According to Mamdani, the concept of modernity has its roots in 1492. It came into existence with an establishment of Castile empire in Spain. The academician stated that it was only after the empire came up with "One Country, One Religion & One People" claim, Jews and Muslims were outcasted from Spain. This, as per the academician, gave rise to "Middle Eastern Jews".


Discussing the concept of majority and minority, Mamdani stated: "In political sense, majority and minority are not transhistorical. They are modern terms. But by modern, I do not mean contemporary terms. For me, modernity begins in 1492. It begins with an establishment of the Castile empire in Spain. It begins with a claim of: One Country, One Religion & One People.
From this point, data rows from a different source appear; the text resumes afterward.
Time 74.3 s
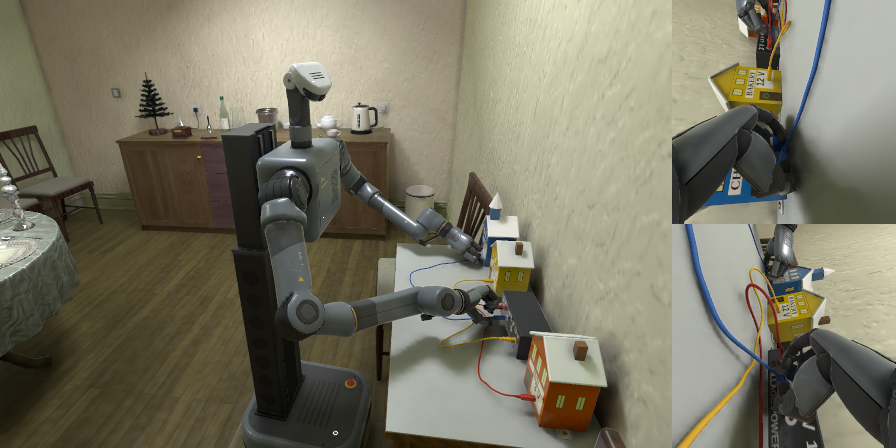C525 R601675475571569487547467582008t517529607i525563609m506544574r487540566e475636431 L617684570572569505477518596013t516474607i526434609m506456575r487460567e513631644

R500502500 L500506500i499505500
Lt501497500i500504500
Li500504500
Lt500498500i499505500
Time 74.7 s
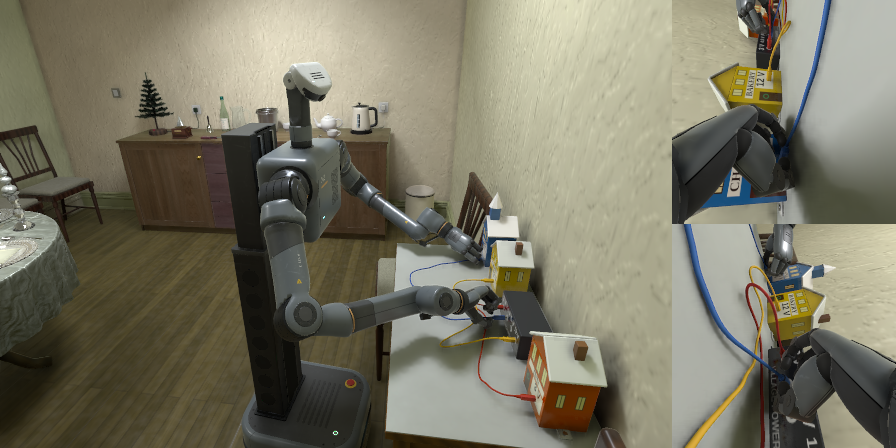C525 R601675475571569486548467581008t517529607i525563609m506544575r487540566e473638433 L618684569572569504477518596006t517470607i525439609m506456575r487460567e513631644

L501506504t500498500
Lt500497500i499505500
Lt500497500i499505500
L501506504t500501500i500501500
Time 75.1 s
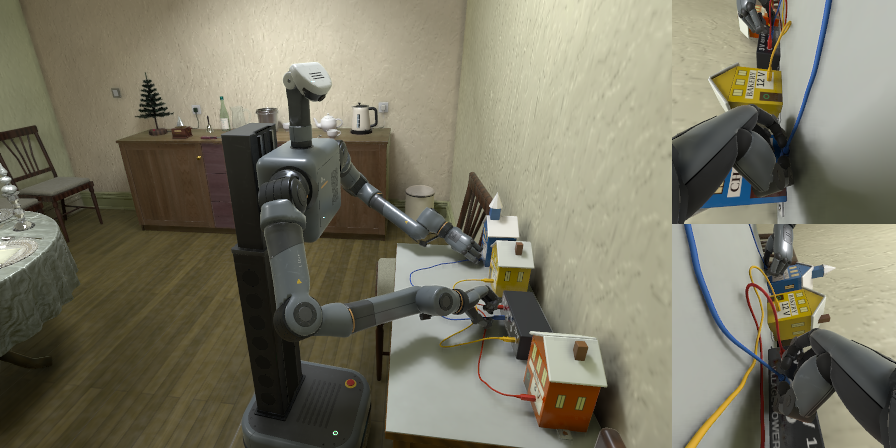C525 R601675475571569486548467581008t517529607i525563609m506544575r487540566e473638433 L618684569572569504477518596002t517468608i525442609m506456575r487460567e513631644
After the expulsion of jews and the muslims from Spain, the jews were welcomed in the Ottomon empire."


Drawaing the distinction between an "European Jew" & "Middle Eastern Jew", Mamdani said: "If you look at the Jewish experience globally, the Jewish experience in Europe is very differrent with respect to Middle East or in Asia. In Middle East and Asia, the Jews were part of society. You take the example of a Middle Eastern Jew who came into Israel known as the Misrahim. The Misrahim wrote in Arabic, spoke Arabic. Both their language and culture was Arabic, while their religion was Jewish. When they first came in the Ashkenazi leaders in Israel looked at them and said: what is this savage rubble and one of the biggest social projects in Israel was de-arabise the Misrahim, and the Misrahim then took possession and provided the muscle for the religious Zionism. And the religious Zionist parties which have today taken over Israel and for the Misrahim there were two enemies: Palestinians and also the Ashkenazi (the european Jews).  And thats the fight you are witnessing in the Israel today." 
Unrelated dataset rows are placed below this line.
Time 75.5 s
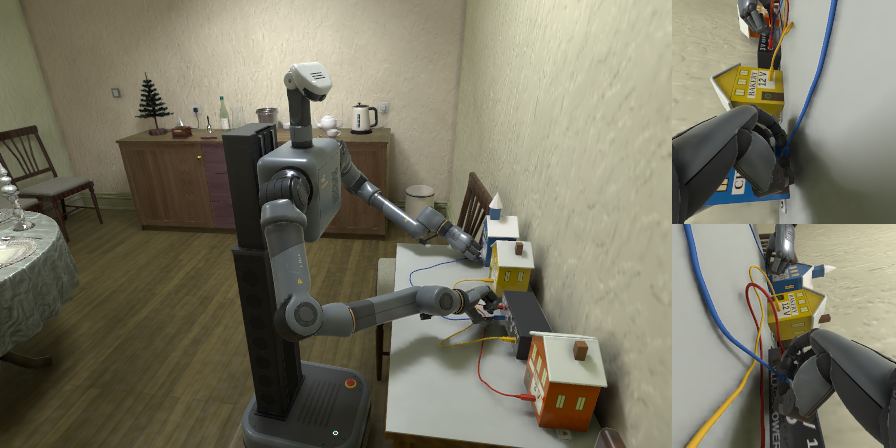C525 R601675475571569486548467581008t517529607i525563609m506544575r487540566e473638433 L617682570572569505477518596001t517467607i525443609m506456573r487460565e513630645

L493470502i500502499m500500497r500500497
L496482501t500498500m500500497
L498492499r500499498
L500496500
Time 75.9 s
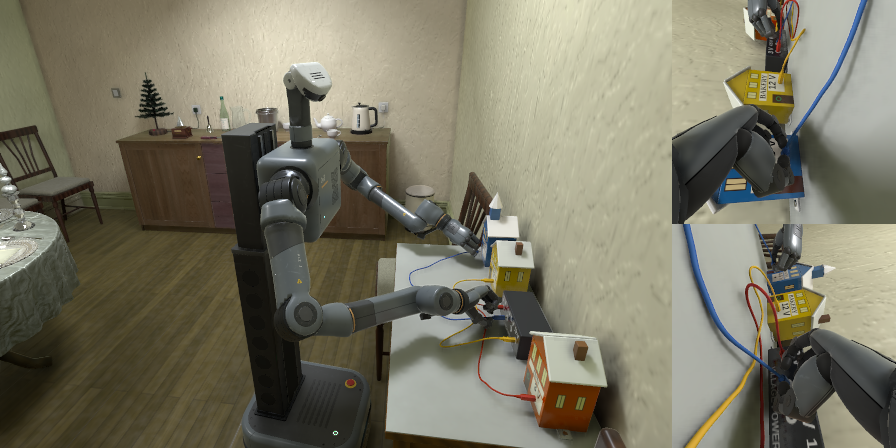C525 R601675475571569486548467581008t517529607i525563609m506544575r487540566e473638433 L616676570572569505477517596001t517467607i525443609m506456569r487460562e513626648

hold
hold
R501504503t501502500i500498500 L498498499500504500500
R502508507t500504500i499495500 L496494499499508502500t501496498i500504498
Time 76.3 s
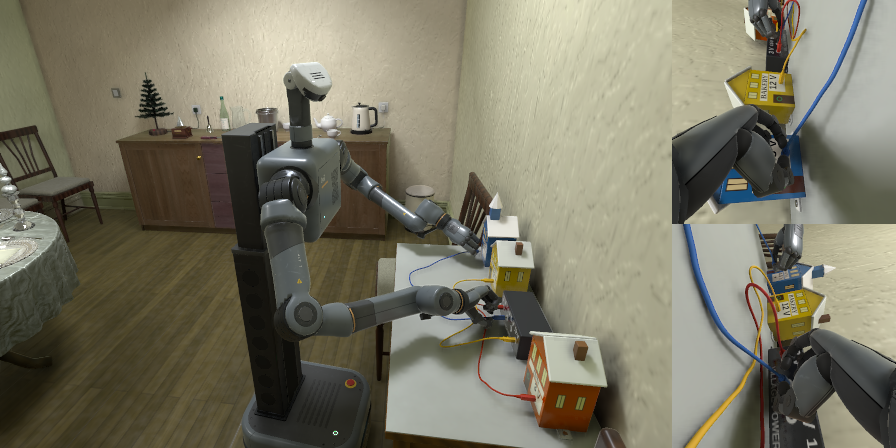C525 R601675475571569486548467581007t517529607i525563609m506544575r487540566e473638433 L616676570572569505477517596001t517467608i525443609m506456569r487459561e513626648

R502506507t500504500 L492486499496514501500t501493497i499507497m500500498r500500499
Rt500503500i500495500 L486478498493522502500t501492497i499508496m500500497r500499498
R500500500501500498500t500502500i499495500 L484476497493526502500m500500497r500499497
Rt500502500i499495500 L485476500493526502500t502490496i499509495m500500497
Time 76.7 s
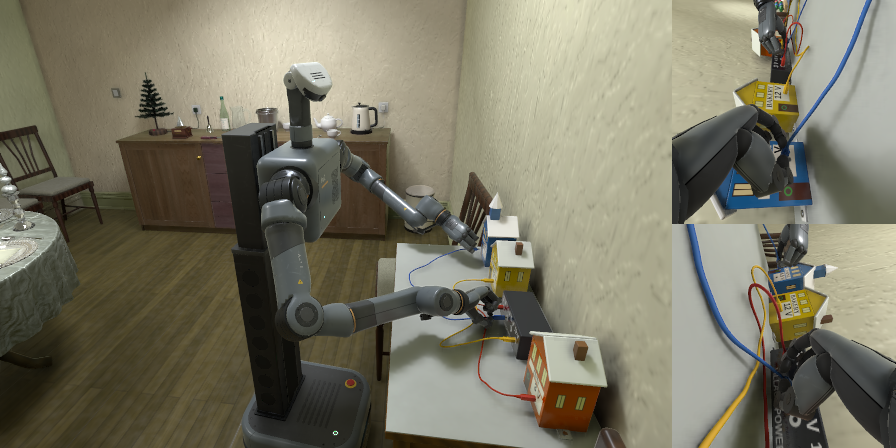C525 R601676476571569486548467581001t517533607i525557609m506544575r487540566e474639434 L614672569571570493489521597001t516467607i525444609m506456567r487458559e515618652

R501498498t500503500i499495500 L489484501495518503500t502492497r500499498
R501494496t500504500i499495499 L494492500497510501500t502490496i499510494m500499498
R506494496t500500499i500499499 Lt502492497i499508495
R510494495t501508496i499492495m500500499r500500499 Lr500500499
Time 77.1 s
'He Doesn't Have Much Of A Historical Sense': Mamdani On VS Naipaul


Speaking at the summit, Mamdani take a hit at Nobel Laurete VS Naipaul stating that in his writings especially where race was concerned, Naipaul only saw the "present" and completly ignored the "history." He later comes to a conclusion that through Naipaul's writings one can only see what is wrong as the writer only presents the "critique" without any possibility of an "alternative." 


"Of course Naipaul is a writer who can not be ignored. As a writer, he had a very acute sense of the present. He can cut through it. But he doesn't have much of a historical sense. He critiques the present as if all the actors in the present had the powers to define themselves differrently," he stated. 


"At last to return to Naipaul. He could crtique with a recesses edge, but he could not provide you with a glimpse of an alternative world. The real challenge is not simply to critque, its to arrive at an alternative," he concluded. 


Highlighting the racial boundaries in the history of South Africa, Mamdani stated: "Now, I don't believe that we are the prisoners of the history, but, I don't that that history is unimportant. I think we are shaped by history. But there are choices. I'll give you an example. Lets say, in South Africa you had various anti-apartheid organisations. You had the African National Congress, Indian National Congress, Colored People's Congress, and you had the Congress of democrats. But the interesting thing is that all of them organised only their own particualr race. They accepted the political architecture of apartheid as natural, and that was true until the 1970s. Its only in the 1970s that Steve Biko comes with blood conciousness and he says: Black is not a color, Black is an experience, and if you are oppressed you are black. And Steve Biko breaks down the racial walls between Indians, Colored Africans, and creates a student movement that now overturns the apartheid architecture, and it is in the 70s that you begin a process which ends in the 1990s."